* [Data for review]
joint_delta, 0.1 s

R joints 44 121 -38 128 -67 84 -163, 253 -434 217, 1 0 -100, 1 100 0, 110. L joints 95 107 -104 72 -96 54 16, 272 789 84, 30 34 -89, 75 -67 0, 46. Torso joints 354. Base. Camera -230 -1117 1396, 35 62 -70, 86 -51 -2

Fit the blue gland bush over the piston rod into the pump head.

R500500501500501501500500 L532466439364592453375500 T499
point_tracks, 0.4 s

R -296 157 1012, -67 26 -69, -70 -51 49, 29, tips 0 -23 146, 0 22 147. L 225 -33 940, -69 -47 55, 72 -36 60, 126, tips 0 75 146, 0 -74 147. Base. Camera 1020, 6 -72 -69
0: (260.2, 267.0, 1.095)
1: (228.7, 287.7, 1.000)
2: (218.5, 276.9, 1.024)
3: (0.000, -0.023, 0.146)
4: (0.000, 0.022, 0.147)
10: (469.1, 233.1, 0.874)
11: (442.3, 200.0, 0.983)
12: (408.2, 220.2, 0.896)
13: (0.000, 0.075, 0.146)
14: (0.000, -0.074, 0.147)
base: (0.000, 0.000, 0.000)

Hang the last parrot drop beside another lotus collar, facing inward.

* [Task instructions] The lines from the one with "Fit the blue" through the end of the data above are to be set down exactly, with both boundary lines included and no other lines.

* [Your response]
Fit the blue gland bush over the piston rod into the pump head.

R500500501500501501500500 L532466439364592453375500 T499
point_tracks, 0.4 s

R -296 157 1012, -67 26 -69, -70 -51 49, 29, tips 0 -23 146, 0 22 147. L 225 -33 940, -69 -47 55, 72 -36 60, 126, tips 0 75 146, 0 -74 147. Base. Camera 1020, 6 -72 -69
0: (260.2, 267.0, 1.095)
1: (228.7, 287.7, 1.000)
2: (218.5, 276.9, 1.024)
3: (0.000, -0.023, 0.146)
4: (0.000, 0.022, 0.147)
10: (469.1, 233.1, 0.874)
11: (442.3, 200.0, 0.983)
12: (408.2, 220.2, 0.896)
13: (0.000, 0.075, 0.146)
14: (0.000, -0.074, 0.147)
base: (0.000, 0.000, 0.000)

Hang the last parrot drop beside another lotus collar, facing inward.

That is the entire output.